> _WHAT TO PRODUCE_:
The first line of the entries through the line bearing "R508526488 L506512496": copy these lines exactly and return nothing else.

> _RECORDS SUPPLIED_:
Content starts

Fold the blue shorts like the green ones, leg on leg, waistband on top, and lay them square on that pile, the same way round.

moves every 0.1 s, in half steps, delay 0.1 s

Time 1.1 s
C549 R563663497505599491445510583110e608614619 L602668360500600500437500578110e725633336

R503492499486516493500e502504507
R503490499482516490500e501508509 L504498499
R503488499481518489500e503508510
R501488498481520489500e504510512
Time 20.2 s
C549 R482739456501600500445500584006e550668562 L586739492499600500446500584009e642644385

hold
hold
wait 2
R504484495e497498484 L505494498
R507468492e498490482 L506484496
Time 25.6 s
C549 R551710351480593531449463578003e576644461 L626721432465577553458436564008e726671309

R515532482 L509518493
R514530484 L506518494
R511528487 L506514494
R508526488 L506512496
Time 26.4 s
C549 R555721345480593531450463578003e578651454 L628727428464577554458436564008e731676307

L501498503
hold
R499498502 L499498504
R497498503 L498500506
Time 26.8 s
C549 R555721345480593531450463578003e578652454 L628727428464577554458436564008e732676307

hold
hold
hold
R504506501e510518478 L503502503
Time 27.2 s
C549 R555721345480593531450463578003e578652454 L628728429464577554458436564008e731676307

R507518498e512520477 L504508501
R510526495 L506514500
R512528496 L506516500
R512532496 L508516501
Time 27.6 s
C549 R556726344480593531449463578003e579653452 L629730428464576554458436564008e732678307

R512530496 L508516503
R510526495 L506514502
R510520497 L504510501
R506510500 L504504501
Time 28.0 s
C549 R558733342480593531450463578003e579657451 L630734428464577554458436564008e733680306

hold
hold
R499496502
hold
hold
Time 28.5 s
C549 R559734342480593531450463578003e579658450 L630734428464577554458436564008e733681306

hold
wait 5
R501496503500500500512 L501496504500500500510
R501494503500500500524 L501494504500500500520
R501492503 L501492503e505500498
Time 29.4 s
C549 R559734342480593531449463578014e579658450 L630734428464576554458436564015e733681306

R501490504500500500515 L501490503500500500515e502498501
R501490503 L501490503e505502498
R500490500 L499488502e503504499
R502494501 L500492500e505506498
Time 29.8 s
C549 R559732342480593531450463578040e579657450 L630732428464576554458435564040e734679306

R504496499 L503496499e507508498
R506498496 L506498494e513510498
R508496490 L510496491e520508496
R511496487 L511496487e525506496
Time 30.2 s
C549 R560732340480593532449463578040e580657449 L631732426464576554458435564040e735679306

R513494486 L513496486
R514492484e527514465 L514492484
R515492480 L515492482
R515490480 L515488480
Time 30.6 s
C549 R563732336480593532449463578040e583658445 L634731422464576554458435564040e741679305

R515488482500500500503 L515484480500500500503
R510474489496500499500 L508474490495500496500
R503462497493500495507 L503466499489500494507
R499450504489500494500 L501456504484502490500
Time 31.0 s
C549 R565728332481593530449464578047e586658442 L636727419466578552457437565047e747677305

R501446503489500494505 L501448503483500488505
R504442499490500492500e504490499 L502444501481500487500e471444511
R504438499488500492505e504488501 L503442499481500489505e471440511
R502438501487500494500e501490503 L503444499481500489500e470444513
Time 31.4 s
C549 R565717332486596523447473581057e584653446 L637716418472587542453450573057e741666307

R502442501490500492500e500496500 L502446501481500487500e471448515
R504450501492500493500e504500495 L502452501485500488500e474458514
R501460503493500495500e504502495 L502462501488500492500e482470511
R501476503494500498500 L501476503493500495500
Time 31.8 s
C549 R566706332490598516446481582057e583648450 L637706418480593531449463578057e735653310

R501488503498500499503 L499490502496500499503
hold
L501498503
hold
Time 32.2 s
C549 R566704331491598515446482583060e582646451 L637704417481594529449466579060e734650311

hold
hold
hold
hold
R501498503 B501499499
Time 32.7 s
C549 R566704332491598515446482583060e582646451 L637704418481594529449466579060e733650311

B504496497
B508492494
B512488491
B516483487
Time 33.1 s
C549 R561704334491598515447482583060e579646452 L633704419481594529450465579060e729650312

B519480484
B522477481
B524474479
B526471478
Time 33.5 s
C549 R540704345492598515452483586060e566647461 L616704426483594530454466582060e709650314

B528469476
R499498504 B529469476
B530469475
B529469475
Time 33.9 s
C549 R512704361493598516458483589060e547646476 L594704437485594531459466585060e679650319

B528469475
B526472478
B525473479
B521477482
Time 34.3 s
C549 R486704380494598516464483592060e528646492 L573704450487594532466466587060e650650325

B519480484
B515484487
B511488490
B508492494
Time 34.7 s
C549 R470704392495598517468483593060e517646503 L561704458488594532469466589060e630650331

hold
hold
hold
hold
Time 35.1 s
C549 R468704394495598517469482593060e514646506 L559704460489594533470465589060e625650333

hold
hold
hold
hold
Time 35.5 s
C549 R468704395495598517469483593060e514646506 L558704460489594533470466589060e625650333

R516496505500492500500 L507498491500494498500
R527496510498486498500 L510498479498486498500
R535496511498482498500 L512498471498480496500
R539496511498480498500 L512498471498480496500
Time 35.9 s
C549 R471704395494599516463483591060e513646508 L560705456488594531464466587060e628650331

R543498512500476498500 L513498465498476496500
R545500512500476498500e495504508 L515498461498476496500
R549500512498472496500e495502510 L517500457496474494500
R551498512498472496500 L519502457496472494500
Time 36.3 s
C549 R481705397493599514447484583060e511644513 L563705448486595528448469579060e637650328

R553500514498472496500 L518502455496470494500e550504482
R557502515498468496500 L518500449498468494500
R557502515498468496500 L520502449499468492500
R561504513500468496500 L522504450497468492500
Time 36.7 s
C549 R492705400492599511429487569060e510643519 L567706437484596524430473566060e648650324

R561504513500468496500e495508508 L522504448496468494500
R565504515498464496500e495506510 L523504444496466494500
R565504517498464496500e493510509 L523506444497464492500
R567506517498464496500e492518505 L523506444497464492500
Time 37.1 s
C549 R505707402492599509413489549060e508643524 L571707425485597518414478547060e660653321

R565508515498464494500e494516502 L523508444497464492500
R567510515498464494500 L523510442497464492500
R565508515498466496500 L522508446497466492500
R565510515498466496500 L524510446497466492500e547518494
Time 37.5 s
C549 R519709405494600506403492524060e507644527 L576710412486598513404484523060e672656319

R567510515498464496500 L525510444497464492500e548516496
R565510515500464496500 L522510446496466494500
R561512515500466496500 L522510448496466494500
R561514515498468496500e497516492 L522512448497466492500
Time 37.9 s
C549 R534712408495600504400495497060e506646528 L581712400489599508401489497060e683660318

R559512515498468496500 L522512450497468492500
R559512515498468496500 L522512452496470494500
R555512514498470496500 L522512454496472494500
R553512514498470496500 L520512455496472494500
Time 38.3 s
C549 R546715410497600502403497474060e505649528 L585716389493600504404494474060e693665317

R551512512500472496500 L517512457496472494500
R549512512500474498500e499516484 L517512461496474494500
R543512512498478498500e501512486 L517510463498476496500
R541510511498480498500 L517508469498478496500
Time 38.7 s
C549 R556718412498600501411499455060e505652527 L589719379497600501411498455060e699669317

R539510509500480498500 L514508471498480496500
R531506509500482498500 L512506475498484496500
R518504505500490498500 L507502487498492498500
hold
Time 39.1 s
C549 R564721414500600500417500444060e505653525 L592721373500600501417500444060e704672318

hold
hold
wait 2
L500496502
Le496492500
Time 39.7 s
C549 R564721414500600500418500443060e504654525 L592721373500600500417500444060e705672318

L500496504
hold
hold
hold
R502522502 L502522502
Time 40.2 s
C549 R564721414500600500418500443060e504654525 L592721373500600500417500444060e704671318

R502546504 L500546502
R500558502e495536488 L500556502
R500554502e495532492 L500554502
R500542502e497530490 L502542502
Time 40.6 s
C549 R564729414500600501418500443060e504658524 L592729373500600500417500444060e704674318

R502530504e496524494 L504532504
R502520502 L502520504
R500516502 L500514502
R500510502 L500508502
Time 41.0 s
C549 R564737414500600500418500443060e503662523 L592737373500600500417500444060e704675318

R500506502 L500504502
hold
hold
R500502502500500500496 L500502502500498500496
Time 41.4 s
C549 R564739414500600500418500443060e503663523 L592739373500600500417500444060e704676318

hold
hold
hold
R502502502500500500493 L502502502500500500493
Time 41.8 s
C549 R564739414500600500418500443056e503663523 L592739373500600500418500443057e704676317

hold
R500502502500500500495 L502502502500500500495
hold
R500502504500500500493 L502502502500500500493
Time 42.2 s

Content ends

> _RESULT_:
Fold the blue shorts like the green ones, leg on leg, waistband on top, and lay them square on that pile, the same way round.

moves every 0.1 s, in half steps, delay 0.1 s

Time 1.1 s
C549 R563663497505599491445510583110e608614619 L602668360500600500437500578110e725633336

R503492499486516493500e502504507
R503490499482516490500e501508509 L504498499
R503488499481518489500e503508510
R501488498481520489500e504510512
Time 20.2 s
C549 R482739456501600500445500584006e550668562 L586739492499600500446500584009e642644385

hold
hold
wait 2
R504484495e497498484 L505494498
R507468492e498490482 L506484496
Time 25.6 s
C549 R551710351480593531449463578003e576644461 L626721432465577553458436564008e726671309

R515532482 L509518493
R514530484 L506518494
R511528487 L506514494
R508526488 L506512496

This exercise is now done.